Many researchers are already familiar with the process of submitting a proposal to the Institutional Review Board (IRB) before starting their work, a process that takes some time before the project can officially begin. A study that was recently published in the Journal of Clinical and Translational Science suggests adding another step before IRB approval could actually help the process move along more efficiently.
The study, called “Scientific Review Committees as part of institutional review of human participant research: Initial implementation at institutions with Clinical and Translational Science Awards,” included the Indiana CTSI as one of its sites. During the six-month study, researchers submitted their proposals to a Scientific Review Committee (SRC) before passing it along to the IRB. The SRCs look at scientific quality issues, such as study design, statistical analysis plans, specific outcomes and endpoints. They are meant to complement the regulatory guidelines set by the IRB.
The SRCs reviewed proposals at ten CTSAs across the country. The SRC which was made up of Indiana University faculty (including key members with backgrounds in biostatistics and other specialties) reviewed 18 studies between October 2016 and April 2017 that were tied to research at IU campuses.
Christine Caldwell, program manager of Regulatory Knowledge and Support for the Indiana Clinical and Translational Sciences Institute (CTSI), was one of the authors in the study, and admits she was skeptical at first, because she was concerned it would add too much time to the initial review. Her viewpoint since then has changed.

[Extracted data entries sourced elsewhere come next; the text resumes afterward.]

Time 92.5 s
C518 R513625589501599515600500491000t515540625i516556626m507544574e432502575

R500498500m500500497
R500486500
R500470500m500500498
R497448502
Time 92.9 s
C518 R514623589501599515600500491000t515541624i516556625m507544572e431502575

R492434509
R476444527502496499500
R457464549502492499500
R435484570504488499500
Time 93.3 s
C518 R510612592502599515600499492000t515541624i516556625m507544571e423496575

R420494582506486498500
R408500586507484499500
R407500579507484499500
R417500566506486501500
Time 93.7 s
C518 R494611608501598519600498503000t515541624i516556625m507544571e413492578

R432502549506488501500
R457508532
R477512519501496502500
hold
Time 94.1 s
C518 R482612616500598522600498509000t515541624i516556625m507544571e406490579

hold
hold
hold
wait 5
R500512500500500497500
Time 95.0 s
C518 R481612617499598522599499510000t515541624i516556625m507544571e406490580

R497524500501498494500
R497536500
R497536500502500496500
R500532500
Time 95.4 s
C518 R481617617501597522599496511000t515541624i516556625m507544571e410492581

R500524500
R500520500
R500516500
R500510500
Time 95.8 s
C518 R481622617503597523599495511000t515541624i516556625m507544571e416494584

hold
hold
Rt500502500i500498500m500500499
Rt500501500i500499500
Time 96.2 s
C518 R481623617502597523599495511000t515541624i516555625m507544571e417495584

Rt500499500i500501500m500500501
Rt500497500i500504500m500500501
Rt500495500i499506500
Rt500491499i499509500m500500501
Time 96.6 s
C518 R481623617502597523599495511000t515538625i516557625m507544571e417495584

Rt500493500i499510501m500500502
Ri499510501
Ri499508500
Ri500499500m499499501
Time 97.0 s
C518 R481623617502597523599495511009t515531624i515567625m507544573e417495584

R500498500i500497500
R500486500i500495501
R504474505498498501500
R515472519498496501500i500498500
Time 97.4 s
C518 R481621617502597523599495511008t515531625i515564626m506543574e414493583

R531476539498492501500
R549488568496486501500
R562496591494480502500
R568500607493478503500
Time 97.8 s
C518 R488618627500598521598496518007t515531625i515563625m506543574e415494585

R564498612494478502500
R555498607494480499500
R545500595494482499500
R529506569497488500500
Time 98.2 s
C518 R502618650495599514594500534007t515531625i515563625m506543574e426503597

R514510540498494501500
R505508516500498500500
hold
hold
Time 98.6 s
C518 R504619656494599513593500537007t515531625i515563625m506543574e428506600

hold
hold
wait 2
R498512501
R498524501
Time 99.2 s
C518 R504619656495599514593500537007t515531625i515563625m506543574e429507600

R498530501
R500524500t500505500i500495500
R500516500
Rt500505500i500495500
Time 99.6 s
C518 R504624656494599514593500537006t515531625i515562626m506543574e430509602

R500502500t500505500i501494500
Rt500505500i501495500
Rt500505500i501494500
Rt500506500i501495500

“The IRB has given us really positive feedback about the impact the SRC is having on these non-reviewed studies,” said Caldwell. “We’ve been pleasantly surprised. It certainly does add some time to the overall review, because it happens prior to IRB review, but overall the IRB thinks the tradeoff is worth it because of the positive impact. Since they hadn’t been peer reviewed, these are the kinds of studies that would go to the IRB and may get provisionally approved or tabled more often, so the impact to timeline is not as great as we thought it may have been.”
Since the pilot, Caldwell says they have kept the SRC going for studies that are investigator-initiated, require biomedical review, greater than minimal risk, and that haven’t been peer-reviewed, with the exception of federally-funded or industry-funded studies. She says they have adjusted the process a bit since then to make it a little more streamlined, but they plan to continue using SRCs, since studies that go through the process will have had scientific quality addressed by the time they reach the IRB.